Vanadium-nitrogen alloy is a new type of alloy additive mainly used in structural steel, tool steel, pipeline steel, reinforcing steel, and cast iron. It can significantly improve the comprehensive mechanical properties of steel, such as strength, toughness, ductility, weldability, and resistance to thermal fatigue. In high-strength low-alloy steels, vanadium-nitrogen alloy additives are more conducive to vanadium and nitrogen microalloying and precipitation of carbide, vanadium, and nitride in the steel, thereby strengthening precipitation and refining grains more effectively. Using vanadium-nitrogen alloy can save 30-40% of vanadium compared to traditional ferrovanadium for achieving the same strength, thereby reducing the production cost of high-strength vanadium-containing rebars. Rebars produced by vanadium-nitrogen alloy technology have higher strength, thus enhancing buildings’ safety and earthquake resistance and saving 10%-15% of steel.
The update of China national standard GB/T 1499.2-2018 has expanded and promoted the application of vanadium-containing high-strength rebars, making vanadium-nitrogen alloy an important alloy additive in the high-quality production process of rebars, hence the nickname “Umami” of the steel industry.
The company currently has an annual production capacity of 9,000 tons of vanadium-nitrogen alloys and strictly complies with the national standard GB/T 20567-2020. It can supply a full range of products within the standard scope or customize them according to customer requirements.
Vanadium-aluminum alloys are widely used as intermediate alloys in the production of titanium alloys and other master alloys. Characterized by high hardness, wear resistance, high-temperature stability, and lightweight properties, they find widespread applications in the aerospace and automotive industry, and other sectors requiring high-end materials: such as structural materials for aircraft, aero engine turbine discs, blades and combustors, rocket nozzles, high-speed train gears, and various components used in the construction of aerospace vehicles, missiles, and satellites.
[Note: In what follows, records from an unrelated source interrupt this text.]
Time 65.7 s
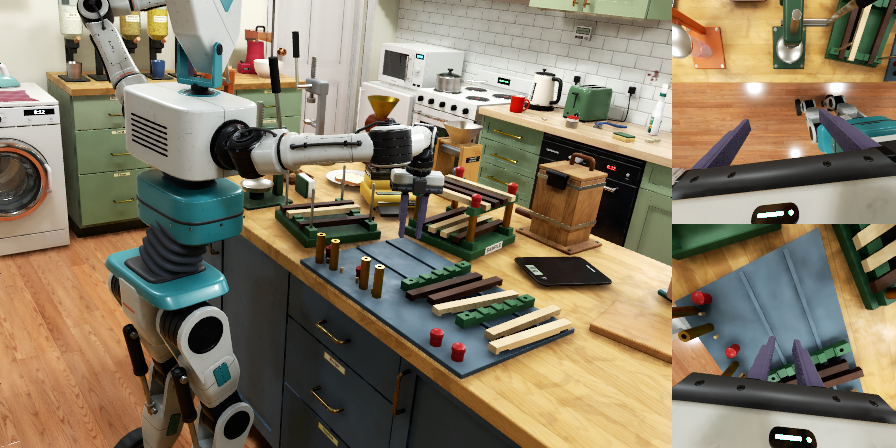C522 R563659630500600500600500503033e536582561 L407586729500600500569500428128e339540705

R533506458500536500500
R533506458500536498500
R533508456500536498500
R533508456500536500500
Vanadium-aluminum alloys are also utilized in the production of lightweight and high-strength precision machinery and instruments in the civilian industry. These emerging foundational materials are of strategical importance in the 21st century.
The company currently has an annual production capacity of 1,000 tons of vanadium-aluminum alloys and strictly complies with the national standard YS/T 579-2014. It can supply a full range of products within the standard scope or customize them according to customer requirements.
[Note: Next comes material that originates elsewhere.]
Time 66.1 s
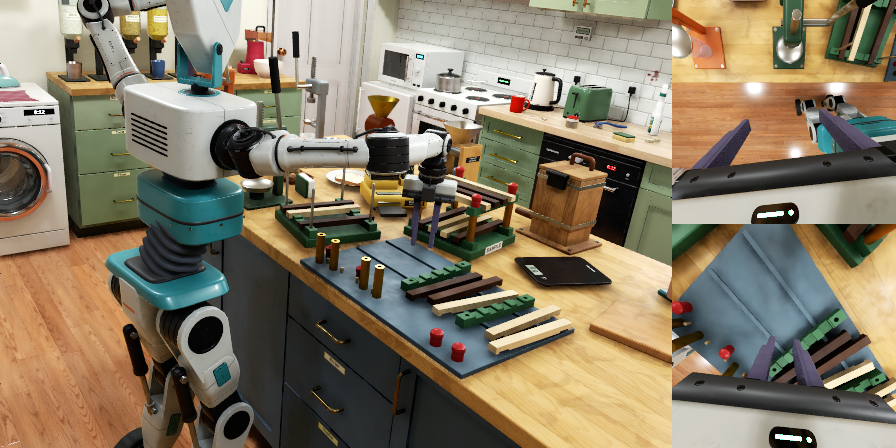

High-purity vanadium pentoxide is a high-grade compound obtained from crude ammonium metavanadate (or ammonium polyvanadate) through impurity removal and thermal decomposition. It is categorized into metallurgical grade, chemical grade, battery grade, and other grades, and it is widely applied in catalysts, the metallurgical chemical industry, new energy, and other fields. High-purity vanadium pentoxide is the primary raw material for the widely promoted vanadium redox flow battery electrolyte.
Introduction to Vanadium Redox Flow Battery (VRFB)
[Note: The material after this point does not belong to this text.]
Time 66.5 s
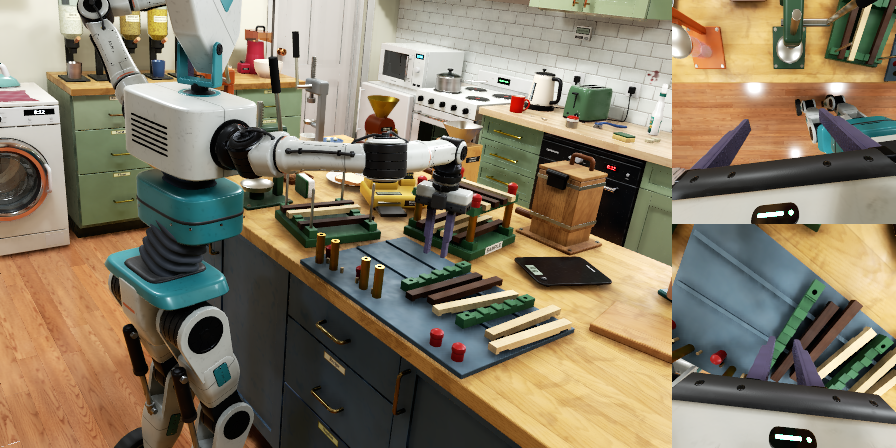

Redox flow battery is a novel electrochemical energy storage system, and those that utilize vanadium sulfate solutions as both the positive and negative electrolytes are known as vanadium redox flow batteries, or simply vanadium batteries. The energy storage active material in the positive and negative electrolytes of vanadium redox flow batteries is vanadium ions, which store and release electrical energy by changing the valence states of vanadium ions in the electrolytes. The electrolytes of vanadium redox flow batteries are aqueous solutions of vanadium ions, and as long as the charge and discharge voltages are controlled properly with good ventilation, there is no risk of thermal runaway, ensuring inherent safety. Additionally, the capacity of vanadium redox flow batteries depends on the volume and concentration of vanadium electrolyte, while the output power depends on the size of cell stack. Therefore, the two proterties are independent. The batteries can be flexibly designed and installed, suitable for large-scale and high-capacity long-lasting energy storage.
Vanadium redox flow batteries are characterized by their high safety, large energy storage capacity, long cycle life, recyclable electrolyte, cost-effectiveness throughout their lifespan, environmental friendliness, and more advantages. They meet the demand for establishing long-lasting energy storage systems and align with China’s strategy to build a “new energy + energy storage” new power system to achieve “dual-carbon” goals. Due to the continuous attention of countries around the world to long-lasting energy storage, researches and applications of vanadium redox flow batteries have made significant progress: technology has become more mature, costs have continued to decrease, and they have entered the stage of large-scale industrialization and application promotion, with huge market prospects.